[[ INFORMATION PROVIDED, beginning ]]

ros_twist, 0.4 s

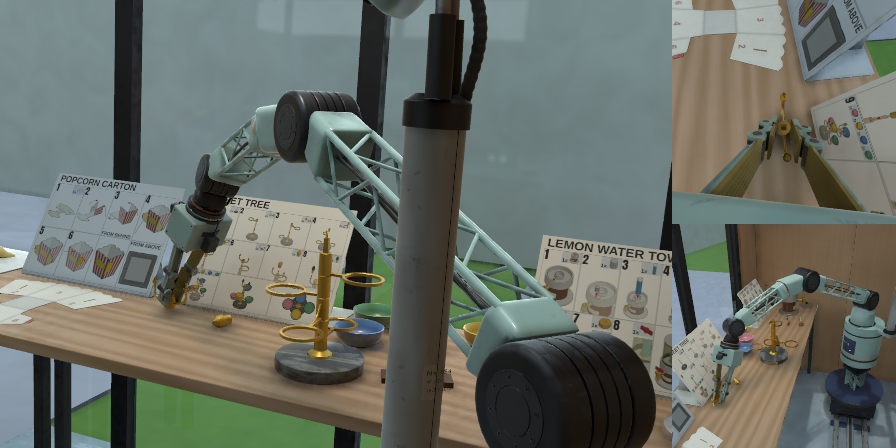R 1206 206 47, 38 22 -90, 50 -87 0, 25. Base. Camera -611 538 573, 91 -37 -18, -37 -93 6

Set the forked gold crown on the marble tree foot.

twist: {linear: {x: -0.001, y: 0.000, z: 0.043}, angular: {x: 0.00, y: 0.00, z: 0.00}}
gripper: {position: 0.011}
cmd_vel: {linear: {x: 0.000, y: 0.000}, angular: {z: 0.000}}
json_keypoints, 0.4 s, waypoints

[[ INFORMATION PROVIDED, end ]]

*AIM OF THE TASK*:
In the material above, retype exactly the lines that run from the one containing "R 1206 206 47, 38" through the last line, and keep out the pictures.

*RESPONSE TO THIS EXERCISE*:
R 1206 206 47, 38 22 -90, 50 -87 0, 25. Base. Camera -611 538 573, 91 -37 -18, -37 -93 6

Set the forked gold crown on the marble tree foot.

twist: {linear: {x: -0.001, y: 0.000, z: 0.043}, angular: {x: 0.00, y: 0.00, z: 0.00}}
gripper: {position: 0.011}
cmd_vel: {linear: {x: 0.000, y: 0.000}, angular: {z: 0.000}}
json_keypoints, 0.4 s, waypoints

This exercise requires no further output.